There’s an indication, at least, that these issues aren’t greatly affecting election activities. While ballots are a subset of first-class mail, USPS is currently trying to deliver them at faster rates compared with other pieces of mail in that category. The set of data released Thursday as part of the lawsuit indicates that the on-time delivery rate for inbound ballots—that is, filled-out ballots en route from voters to election offices—was 91.57 percent on Saturday, 93.03 percent on Monday, 96.21 percent on Tuesday, and 96.77 percent on Wednesday. Nationally, inbound rates ranged from 93.39 percent to 97.13 percent in that time frame.

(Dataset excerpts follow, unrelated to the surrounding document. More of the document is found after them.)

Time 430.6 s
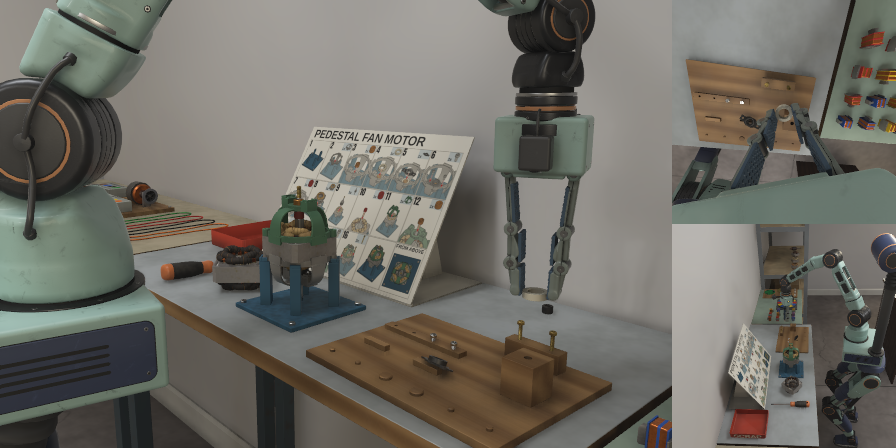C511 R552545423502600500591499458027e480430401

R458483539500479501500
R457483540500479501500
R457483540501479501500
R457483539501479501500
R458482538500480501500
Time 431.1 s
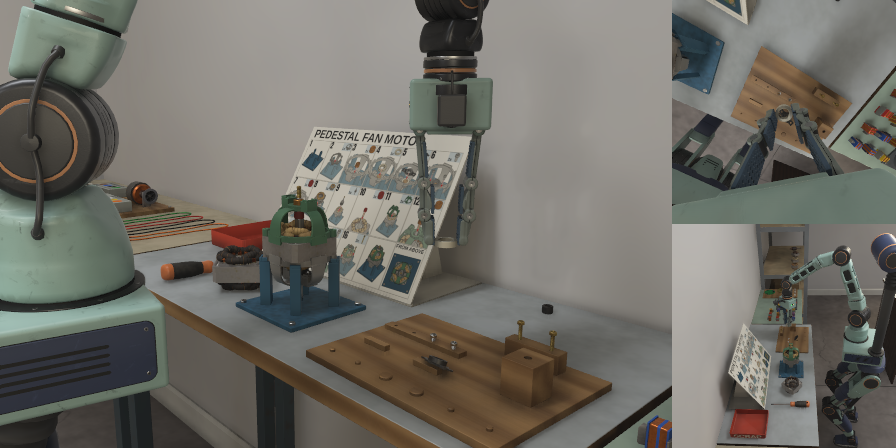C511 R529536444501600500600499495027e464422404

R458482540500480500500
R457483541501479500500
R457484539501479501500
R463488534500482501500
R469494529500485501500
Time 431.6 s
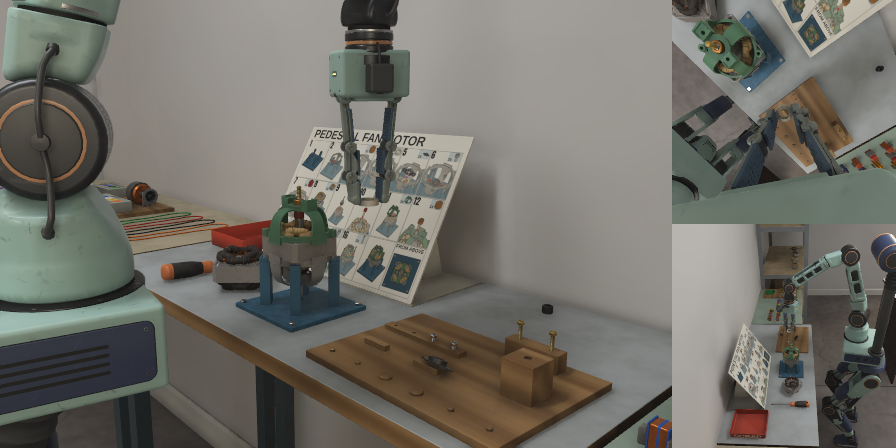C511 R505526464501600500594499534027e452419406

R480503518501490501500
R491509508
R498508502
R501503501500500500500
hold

These ballot statistics are incomplete because they only cover the processing stage. Also, the data only applies to the subset of ballots that have easily identifiable bar codes affixed to them. “When reviewing election mail/ballot statistics, it is important to keep in mind that only about 70 percent of this mail has intelligent mail barcodes and related service codes,” said Steidler. “Other election mail is likely to have the same delivery time constraints as first-class in general.” Those caveats are important. But based on the incomplete data we have, it doesn’t appear Philadelphia is doing worse with election mail than the nation overall.

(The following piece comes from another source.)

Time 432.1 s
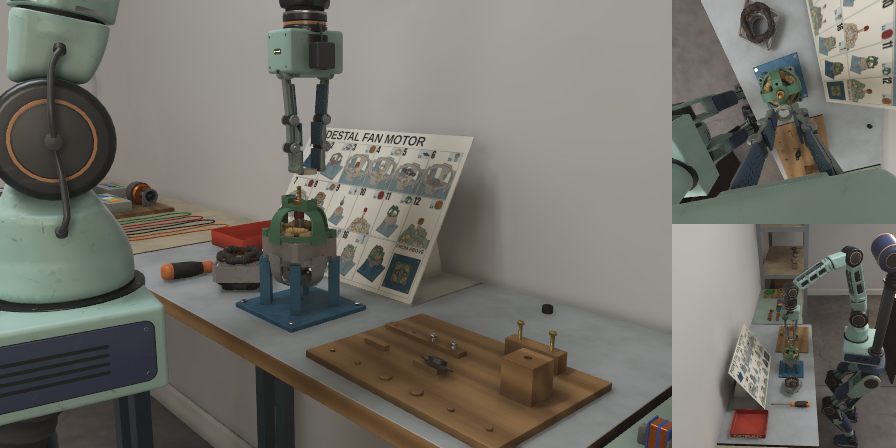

But other places are. On-time rates for inbound ballots in Detroit, crucial for deciding Michigan, ranged from 56.92 percent to 84.24 percent in that same four-day time frame. In the service area that covers Colorado and Wyoming, rates ranged from 62.58 percent to 81.66 percent. And in Kentuckiana, the area on the border of Kentucky and Indiana, rates ranged from 38.20 percent to 75.14 percent. Rates for outbound ballots—that is, blank ballots sent from election offices to voters—are even worse, though USPS argued in its filing that there aren’t very many going out at this point in the election, so even small fluctuations can have an outsize impact on the statistics. Even so, outbound rates in Baltimore, as an example, fell steadily from 96.87 percent to 0.67 percent over this period. Plaintiffs in this case have argued that, at the end of the day, anything below 90 percent is unacceptable for ballots.
D.C. District Judge Emmet G. Sullivan, who is presiding over this case, closed Thursday’s hearing by saying, “The court’s hat is off to the men and women who are responsible for the day-to-day processing and delivery. They didn’t create the problems in this case. Those at the top of the employment ladder, the supervisors and DeJoy, created the problems.” Based on the data, those problems seem very real—and with the election nearing, there’s precious little time to fix them.